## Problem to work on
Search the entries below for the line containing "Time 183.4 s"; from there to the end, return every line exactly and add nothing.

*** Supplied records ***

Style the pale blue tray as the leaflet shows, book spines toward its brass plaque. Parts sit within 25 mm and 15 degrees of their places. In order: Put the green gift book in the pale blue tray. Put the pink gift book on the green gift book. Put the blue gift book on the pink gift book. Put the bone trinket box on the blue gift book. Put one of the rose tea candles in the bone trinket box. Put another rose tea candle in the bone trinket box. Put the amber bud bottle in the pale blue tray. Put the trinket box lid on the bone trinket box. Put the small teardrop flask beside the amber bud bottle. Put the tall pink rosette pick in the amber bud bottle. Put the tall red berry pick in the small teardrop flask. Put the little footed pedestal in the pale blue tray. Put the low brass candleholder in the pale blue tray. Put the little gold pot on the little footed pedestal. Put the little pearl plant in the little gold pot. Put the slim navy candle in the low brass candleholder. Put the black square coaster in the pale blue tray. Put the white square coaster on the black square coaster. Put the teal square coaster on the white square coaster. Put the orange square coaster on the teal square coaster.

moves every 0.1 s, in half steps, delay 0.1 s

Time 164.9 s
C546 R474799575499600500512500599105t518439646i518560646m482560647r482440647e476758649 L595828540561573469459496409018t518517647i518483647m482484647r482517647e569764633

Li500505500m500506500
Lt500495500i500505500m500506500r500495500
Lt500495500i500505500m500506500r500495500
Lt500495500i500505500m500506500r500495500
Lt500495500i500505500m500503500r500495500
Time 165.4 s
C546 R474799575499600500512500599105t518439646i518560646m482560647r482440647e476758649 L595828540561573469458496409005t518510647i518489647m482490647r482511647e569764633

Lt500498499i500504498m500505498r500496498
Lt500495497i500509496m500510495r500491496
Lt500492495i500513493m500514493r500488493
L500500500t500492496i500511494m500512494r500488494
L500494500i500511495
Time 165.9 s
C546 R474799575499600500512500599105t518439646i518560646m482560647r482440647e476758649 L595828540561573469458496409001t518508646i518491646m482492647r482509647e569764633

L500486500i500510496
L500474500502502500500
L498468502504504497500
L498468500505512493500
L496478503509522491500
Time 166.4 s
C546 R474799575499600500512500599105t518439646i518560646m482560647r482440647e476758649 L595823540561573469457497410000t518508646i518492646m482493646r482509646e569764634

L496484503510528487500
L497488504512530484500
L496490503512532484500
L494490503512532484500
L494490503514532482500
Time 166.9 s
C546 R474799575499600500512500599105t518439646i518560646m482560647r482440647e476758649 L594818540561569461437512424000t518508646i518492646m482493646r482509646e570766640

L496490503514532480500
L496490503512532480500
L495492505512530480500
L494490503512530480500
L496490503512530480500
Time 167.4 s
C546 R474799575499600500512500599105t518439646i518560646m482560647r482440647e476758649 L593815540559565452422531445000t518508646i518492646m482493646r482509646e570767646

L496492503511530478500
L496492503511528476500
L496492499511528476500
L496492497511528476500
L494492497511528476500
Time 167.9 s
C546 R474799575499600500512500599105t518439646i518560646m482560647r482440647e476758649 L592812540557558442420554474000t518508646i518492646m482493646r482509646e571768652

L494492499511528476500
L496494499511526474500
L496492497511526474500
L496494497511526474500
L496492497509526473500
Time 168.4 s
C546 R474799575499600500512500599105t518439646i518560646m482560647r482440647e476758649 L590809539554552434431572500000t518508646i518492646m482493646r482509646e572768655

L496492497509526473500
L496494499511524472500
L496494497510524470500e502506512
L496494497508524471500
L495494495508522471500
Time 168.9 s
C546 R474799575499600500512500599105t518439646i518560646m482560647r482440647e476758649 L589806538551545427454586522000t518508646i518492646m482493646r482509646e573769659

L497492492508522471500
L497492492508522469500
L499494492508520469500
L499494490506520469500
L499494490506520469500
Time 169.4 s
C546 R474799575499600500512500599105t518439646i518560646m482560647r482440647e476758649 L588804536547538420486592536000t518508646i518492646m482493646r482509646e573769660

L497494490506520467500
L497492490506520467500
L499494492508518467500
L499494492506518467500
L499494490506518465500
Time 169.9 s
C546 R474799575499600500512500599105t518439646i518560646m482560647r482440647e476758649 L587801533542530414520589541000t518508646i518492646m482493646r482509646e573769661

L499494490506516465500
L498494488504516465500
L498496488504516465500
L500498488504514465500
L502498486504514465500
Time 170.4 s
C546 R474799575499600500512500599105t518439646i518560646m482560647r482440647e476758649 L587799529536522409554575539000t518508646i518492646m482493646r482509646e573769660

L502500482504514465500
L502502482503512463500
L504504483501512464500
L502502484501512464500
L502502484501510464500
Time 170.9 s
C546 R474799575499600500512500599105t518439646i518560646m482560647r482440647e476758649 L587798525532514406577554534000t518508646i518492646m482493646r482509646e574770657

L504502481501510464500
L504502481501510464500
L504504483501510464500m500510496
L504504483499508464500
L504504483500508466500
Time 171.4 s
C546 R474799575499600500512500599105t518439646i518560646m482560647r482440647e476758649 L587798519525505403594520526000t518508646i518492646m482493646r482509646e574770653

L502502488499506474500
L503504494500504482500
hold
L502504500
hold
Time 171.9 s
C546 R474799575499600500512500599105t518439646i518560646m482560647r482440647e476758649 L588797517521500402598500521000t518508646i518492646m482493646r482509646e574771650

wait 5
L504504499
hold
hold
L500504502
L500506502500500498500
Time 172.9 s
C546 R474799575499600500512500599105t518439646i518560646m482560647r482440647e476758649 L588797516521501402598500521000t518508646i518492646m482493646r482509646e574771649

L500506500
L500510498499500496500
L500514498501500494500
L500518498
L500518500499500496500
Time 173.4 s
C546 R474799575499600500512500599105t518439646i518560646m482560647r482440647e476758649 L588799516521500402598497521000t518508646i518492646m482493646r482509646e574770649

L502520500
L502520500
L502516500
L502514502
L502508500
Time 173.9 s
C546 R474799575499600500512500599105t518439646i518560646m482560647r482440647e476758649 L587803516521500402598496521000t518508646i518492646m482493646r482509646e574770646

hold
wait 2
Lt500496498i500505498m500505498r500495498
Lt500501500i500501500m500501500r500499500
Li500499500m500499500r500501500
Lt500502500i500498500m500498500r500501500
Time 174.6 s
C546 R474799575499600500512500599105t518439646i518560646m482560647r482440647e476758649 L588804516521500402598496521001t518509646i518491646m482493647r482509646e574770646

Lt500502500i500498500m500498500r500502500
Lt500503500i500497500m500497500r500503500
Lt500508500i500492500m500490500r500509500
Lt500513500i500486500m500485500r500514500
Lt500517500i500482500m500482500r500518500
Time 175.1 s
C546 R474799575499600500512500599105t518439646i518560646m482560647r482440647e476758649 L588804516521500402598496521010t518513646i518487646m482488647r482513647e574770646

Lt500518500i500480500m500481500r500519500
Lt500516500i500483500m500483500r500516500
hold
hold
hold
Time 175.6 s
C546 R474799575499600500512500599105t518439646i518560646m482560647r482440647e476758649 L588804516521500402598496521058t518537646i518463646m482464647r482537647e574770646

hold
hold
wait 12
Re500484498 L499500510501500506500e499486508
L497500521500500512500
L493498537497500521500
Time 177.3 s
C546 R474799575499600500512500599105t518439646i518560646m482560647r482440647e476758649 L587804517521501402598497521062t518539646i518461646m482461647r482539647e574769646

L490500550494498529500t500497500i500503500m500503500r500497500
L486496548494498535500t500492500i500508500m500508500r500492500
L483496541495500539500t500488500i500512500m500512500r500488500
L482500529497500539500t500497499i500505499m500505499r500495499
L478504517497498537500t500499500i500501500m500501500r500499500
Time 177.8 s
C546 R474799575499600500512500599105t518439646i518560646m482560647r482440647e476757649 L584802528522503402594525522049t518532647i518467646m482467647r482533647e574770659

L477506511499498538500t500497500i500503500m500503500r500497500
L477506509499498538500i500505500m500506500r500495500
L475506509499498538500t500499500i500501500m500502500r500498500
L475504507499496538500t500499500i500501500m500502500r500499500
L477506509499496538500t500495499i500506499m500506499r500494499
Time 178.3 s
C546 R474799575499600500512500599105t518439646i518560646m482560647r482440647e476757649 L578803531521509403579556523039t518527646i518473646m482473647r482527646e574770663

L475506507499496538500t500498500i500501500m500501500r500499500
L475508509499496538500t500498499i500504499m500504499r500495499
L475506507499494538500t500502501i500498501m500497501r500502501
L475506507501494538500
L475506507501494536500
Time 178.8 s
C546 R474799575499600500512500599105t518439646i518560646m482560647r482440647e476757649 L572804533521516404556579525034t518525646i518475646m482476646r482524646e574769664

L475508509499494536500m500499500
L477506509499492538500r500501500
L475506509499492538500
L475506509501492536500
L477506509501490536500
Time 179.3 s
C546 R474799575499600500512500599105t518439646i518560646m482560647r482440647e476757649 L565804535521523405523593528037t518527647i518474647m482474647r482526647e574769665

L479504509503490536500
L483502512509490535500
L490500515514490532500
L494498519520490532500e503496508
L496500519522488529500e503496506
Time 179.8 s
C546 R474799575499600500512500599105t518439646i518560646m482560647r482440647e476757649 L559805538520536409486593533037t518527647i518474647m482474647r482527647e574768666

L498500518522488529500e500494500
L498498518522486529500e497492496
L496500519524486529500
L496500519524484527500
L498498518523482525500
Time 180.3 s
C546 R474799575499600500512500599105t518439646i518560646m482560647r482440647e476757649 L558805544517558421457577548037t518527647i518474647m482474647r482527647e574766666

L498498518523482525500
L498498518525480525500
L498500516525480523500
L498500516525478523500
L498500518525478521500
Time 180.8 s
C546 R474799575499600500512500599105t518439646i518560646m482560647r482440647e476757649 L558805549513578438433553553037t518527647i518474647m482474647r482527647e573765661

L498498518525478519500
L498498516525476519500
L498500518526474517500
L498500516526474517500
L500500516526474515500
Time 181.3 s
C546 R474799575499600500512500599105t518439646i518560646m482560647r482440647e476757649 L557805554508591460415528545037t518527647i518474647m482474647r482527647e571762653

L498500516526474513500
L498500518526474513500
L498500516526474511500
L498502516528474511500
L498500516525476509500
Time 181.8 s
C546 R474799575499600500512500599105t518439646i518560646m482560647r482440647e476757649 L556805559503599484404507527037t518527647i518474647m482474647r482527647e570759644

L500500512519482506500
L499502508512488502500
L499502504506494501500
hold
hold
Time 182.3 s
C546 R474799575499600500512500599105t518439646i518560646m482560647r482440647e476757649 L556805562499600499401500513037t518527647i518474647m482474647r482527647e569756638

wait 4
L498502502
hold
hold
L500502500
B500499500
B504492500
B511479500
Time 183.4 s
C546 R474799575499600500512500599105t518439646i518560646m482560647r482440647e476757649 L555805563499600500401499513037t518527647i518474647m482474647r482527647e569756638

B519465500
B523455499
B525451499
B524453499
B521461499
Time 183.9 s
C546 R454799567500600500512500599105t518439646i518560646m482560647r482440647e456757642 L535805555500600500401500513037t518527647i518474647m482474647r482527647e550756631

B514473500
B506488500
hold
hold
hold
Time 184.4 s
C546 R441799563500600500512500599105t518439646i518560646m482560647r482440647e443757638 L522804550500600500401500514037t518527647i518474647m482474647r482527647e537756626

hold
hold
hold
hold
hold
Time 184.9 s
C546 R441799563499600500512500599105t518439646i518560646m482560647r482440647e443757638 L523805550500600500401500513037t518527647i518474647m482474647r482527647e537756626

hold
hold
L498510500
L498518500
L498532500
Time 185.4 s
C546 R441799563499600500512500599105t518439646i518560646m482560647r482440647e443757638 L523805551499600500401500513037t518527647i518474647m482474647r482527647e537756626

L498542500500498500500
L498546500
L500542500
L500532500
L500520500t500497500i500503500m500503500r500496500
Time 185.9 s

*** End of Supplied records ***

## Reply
Time 183.4 s
C546 R474799575499600500512500599105t518439646i518560646m482560647r482440647e476757649 L555805563499600500401499513037t518527647i518474647m482474647r482527647e569756638

B519465500
B523455499
B525451499
B524453499
B521461499
Time 183.9 s
C546 R454799567500600500512500599105t518439646i518560646m482560647r482440647e456757642 L535805555500600500401500513037t518527647i518474647m482474647r482527647e550756631

B514473500
B506488500
hold
hold
hold
Time 184.4 s
C546 R441799563500600500512500599105t518439646i518560646m482560647r482440647e443757638 L522804550500600500401500514037t518527647i518474647m482474647r482527647e537756626

hold
hold
hold
hold
hold
Time 184.9 s
C546 R441799563499600500512500599105t518439646i518560646m482560647r482440647e443757638 L523805550500600500401500513037t518527647i518474647m482474647r482527647e537756626

hold
hold
L498510500
L498518500
L498532500
Time 185.4 s
C546 R441799563499600500512500599105t518439646i518560646m482560647r482440647e443757638 L523805551499600500401500513037t518527647i518474647m482474647r482527647e537756626

L498542500500498500500
L498546500
L500542500
L500532500
L500520500t500497500i500503500m500503500r500496500
Time 185.9 s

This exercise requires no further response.